No fim das contas, o repertório traz desde músicas do primeiro álbum até faixas do mais recente lançamento da banda, Chaos and Colour (2023), que Shaw classifica como o melhor que já gravou com a banda. “É fantástico! Nós gravamos aquele disco em dezessete dias. Quanto tempo o Metallica demorou pra fazer o Black Album? Quase um ano!”, brinca.

Para o vocalista, a longevidade do Uriah Heep se deve à sinceridade artística de Mick Box, que sempre se manteve fiel ao estilo da banda: “eu sou o quinto vocalista, mas a sonoridade nunca mudou, não importa quantas pessoas entraram como bateristas, tecladistas, baixistas e vocalistas. Quando o Mick e o David (Byron, vocalista original) começaram essa banda, eles tinham um sonho e um objetivo de onde eles queriam chegar. Se você gosta das coisas antigas, existe uma grande chance de gostar das coisas novas, porque podem até ter rostos diferentes na capa do disco, mas o que transparece no coração da música não mudou”, reflete.

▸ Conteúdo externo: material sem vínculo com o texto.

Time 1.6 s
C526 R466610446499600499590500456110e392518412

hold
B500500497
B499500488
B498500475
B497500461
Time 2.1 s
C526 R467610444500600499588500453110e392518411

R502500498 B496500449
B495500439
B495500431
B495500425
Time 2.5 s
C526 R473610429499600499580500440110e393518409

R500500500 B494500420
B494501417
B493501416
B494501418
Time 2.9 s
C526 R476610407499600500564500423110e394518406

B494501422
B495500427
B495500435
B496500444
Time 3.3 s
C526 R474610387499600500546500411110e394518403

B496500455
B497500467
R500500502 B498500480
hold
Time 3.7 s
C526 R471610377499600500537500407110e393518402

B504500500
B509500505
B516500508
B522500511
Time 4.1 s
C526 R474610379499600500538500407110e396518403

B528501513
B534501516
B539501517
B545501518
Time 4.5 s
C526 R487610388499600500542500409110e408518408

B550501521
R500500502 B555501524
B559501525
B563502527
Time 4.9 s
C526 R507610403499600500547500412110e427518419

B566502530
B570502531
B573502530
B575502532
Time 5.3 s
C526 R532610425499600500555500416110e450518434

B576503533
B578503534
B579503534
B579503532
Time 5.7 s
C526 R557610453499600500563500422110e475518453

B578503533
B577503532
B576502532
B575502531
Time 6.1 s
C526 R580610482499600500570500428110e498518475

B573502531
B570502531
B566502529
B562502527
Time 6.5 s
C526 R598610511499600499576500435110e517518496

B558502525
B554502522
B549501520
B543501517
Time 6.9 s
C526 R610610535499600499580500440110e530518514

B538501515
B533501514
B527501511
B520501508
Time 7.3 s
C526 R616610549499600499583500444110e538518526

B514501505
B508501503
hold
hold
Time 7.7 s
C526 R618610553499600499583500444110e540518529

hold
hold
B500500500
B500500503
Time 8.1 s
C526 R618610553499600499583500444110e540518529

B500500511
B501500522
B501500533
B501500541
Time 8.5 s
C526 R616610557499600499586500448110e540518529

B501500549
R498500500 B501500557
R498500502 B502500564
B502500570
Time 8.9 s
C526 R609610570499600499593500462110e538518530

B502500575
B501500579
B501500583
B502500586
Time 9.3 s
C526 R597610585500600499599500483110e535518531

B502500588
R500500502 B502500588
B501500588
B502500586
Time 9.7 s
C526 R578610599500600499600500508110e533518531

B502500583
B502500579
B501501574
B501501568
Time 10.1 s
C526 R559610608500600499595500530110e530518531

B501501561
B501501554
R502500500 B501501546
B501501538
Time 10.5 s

Além da liderança artística que exerce na banda, Box ainda é uma das pessoas mais importantes na vida pessoal de Shaw: “ele é o meu melhor amigo, é meu padrinho de casamento. Eu aprendi com esse homem do que com qualquer outro ser-humano que conheci na vida”.

Mesmo que o caminho da banda esteja se aproximando do final, alguns planos de estender a turnê já estão sendo debatidos pelos integrantes desde os sete shows no Reino Unido que abriram a excursão: “o promotor veio no último show com doze garrafas de champanhe, uma coisa bem ‘rock n’roll old school’, e nos sondou para fazermos uma parte dois. Não somos contra a ideia de fazer outros sete shows. Não setenta, mas sete ou dez”.

Ele ainda revela um desejo que falta ser realizado em sua carreira: “eu adoraria tocar no Rock in Rio! Não somos o Iron Maiden ou o Queen, não vamos ser headliners, mas eu adoraria!”. A procura por ingressos da turnê revela que o interesse do público pela banda ainda é enorme, o que, segundo o vocalista, é um combustível para o quinteto continuar firme, mesmo que o caminho já esteja chegando perto do final: “se o interesse está lá, se os fãs compram ingressos e nós ainda estamos saudáveis, felizes e com vontade de fazer bons shows, não há razão para guardarmos as armas”.